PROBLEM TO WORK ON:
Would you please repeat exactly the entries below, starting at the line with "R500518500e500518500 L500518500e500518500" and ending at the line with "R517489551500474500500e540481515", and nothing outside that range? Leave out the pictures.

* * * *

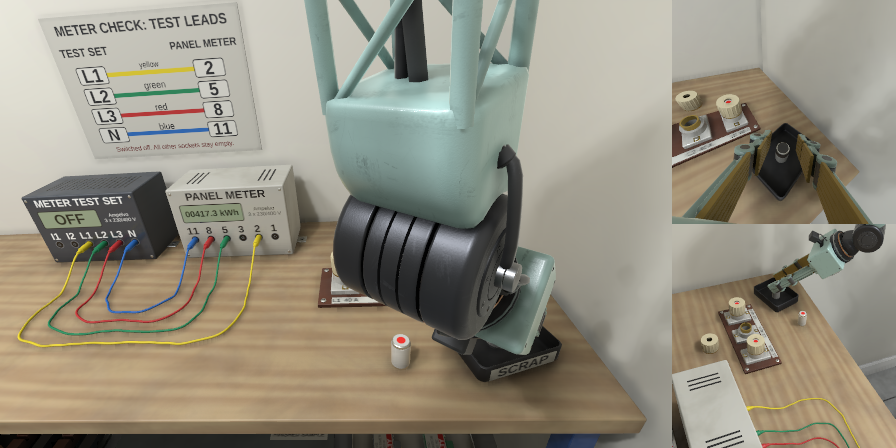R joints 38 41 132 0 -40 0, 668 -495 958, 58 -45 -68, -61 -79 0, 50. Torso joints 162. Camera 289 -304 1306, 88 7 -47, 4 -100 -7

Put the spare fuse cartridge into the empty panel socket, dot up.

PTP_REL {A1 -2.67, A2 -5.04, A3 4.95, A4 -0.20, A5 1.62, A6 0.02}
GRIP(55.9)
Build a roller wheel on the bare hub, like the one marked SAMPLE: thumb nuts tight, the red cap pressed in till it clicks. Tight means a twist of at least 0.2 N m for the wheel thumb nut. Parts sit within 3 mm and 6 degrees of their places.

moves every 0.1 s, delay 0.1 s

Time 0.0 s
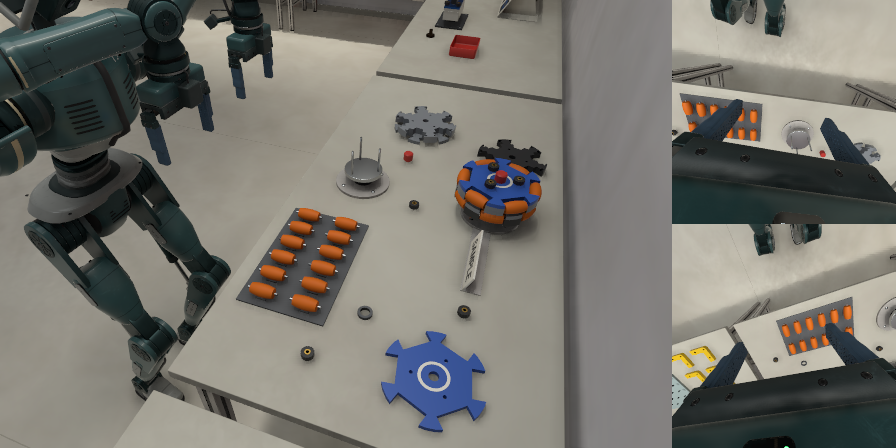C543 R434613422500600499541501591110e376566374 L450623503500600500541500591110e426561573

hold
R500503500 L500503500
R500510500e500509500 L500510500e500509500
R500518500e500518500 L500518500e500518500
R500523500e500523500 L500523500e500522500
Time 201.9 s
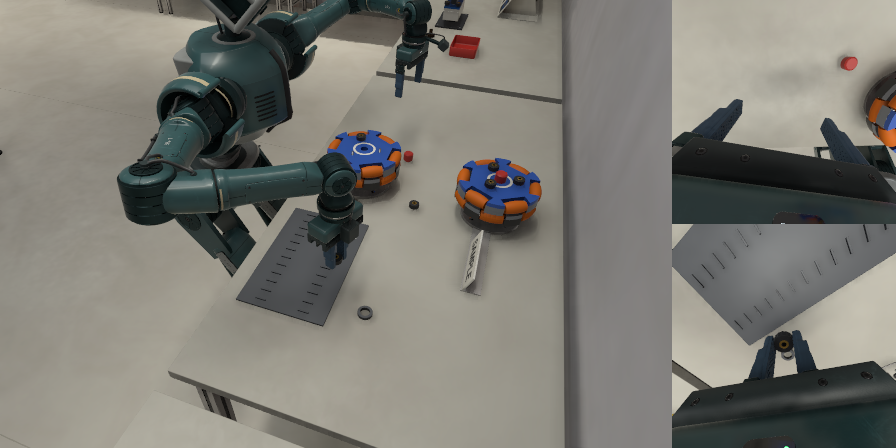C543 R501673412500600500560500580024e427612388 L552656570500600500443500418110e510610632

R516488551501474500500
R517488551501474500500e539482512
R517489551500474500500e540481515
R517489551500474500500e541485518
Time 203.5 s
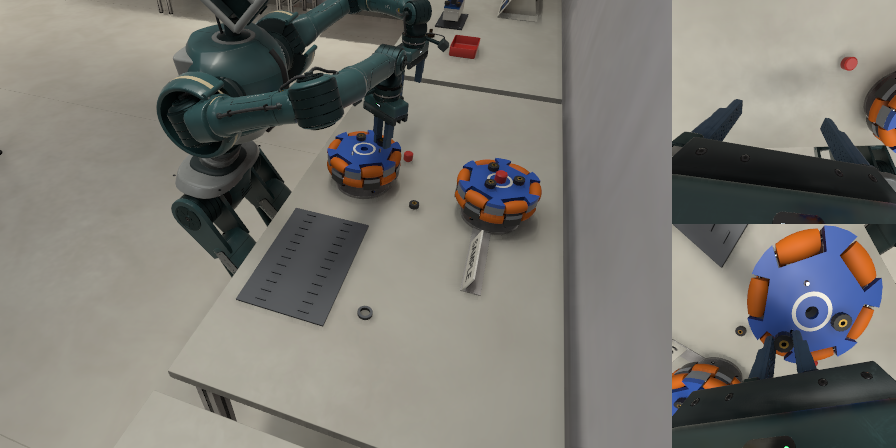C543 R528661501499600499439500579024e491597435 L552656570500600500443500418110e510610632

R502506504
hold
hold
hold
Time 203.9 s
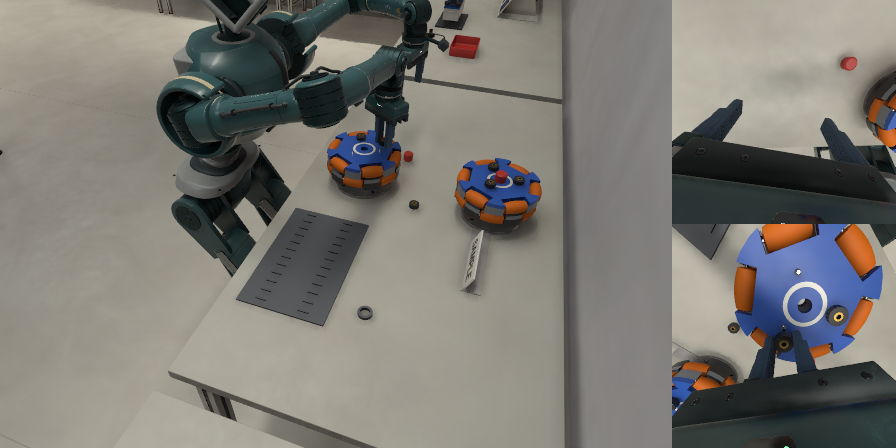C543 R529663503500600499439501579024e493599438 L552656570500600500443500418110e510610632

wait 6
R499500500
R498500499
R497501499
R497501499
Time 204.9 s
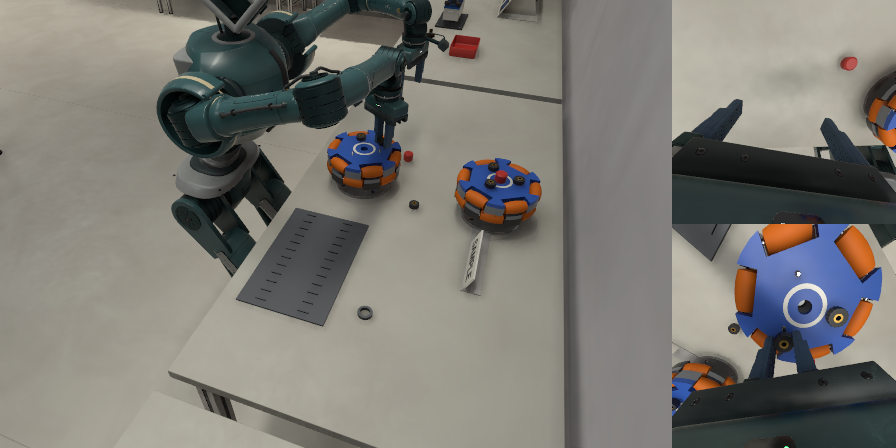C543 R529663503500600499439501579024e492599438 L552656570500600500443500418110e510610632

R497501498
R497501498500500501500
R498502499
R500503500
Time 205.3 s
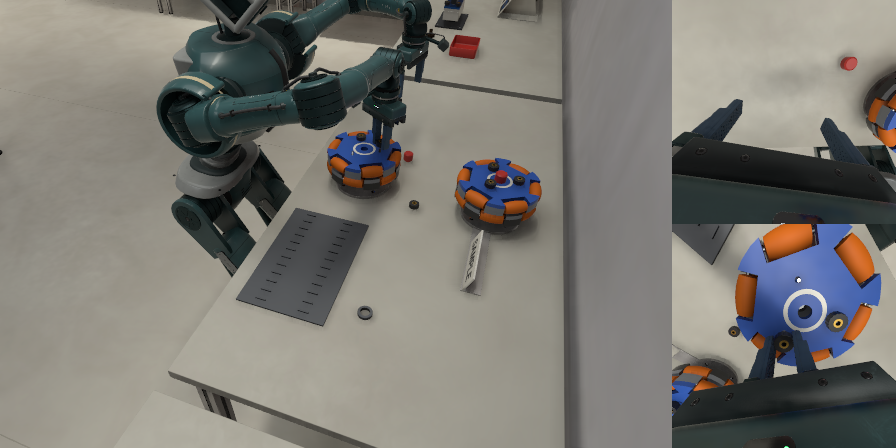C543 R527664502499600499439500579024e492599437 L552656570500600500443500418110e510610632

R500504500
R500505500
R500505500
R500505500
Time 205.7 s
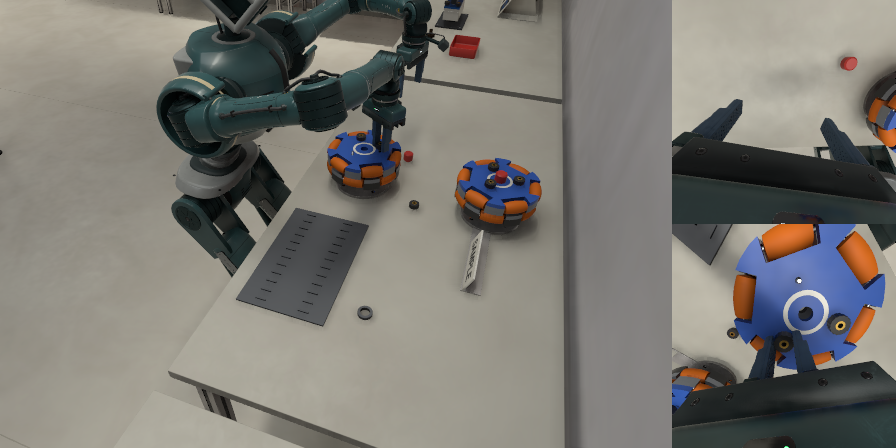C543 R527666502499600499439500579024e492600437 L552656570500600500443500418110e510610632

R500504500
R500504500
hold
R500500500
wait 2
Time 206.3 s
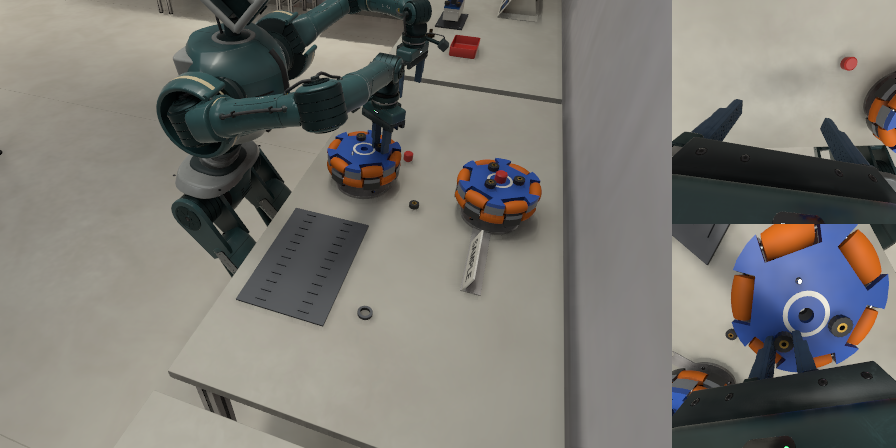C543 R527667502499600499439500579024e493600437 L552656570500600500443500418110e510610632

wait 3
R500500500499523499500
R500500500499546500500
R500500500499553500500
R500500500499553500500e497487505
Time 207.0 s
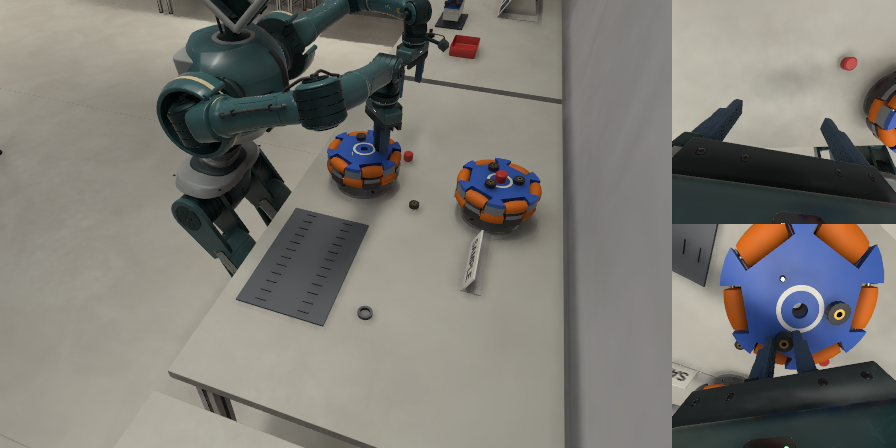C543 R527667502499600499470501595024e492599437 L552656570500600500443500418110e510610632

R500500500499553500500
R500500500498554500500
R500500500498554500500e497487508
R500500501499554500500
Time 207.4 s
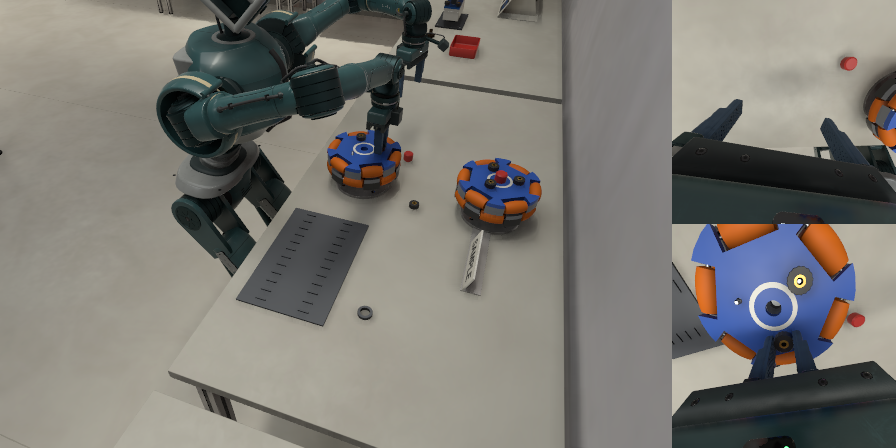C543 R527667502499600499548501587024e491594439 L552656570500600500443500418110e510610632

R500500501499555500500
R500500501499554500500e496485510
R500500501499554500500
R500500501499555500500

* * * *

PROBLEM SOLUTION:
R500518500e500518500 L500518500e500518500
R500523500e500523500 L500523500e500522500
Time 201.9 s
C543 R501673412500600500560500580024e427612388 L552656570500600500443500418110e510610632

R516488551501474500500
R517488551501474500500e539482512
R517489551500474500500e540481515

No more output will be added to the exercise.